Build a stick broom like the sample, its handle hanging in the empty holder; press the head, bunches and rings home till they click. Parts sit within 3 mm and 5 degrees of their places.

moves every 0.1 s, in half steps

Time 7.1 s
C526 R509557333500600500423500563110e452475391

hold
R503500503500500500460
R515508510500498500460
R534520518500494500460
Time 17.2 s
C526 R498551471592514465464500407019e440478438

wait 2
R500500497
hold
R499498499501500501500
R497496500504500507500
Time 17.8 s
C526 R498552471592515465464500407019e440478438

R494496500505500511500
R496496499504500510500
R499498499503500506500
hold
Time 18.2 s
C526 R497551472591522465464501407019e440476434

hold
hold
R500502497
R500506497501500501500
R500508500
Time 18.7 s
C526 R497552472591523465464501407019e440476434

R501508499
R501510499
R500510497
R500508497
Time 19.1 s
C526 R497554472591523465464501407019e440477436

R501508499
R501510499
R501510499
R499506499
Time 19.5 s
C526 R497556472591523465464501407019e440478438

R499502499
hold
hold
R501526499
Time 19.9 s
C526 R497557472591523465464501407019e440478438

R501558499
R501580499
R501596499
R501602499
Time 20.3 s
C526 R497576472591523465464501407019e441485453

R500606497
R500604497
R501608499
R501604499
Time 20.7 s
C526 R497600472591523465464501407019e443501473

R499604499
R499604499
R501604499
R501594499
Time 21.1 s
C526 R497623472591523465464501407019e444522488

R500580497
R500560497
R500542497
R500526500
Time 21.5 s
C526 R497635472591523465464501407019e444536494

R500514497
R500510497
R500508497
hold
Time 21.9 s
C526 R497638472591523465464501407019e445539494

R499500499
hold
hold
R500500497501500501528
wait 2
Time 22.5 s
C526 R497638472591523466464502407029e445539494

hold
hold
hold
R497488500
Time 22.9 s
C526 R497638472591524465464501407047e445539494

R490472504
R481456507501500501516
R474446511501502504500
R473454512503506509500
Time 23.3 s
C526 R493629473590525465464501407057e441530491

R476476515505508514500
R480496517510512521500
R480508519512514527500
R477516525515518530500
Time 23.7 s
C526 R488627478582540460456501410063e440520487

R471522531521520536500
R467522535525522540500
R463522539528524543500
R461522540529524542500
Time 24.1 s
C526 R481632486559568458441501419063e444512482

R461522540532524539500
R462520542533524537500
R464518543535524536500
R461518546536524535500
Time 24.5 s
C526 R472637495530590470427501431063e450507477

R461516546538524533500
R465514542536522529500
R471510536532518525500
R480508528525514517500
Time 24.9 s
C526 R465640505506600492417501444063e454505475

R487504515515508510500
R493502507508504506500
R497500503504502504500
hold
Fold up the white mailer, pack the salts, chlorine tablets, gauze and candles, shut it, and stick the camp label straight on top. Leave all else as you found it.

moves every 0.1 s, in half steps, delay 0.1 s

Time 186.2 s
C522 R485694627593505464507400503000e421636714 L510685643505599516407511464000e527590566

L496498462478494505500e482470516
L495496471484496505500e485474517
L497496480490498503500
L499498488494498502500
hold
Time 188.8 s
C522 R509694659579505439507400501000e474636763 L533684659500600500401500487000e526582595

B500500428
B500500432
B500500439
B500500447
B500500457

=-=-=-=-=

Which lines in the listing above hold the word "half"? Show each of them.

moves every 0.1 s, in half steps
moves every 0.1 s, in half steps, delay 0.1 s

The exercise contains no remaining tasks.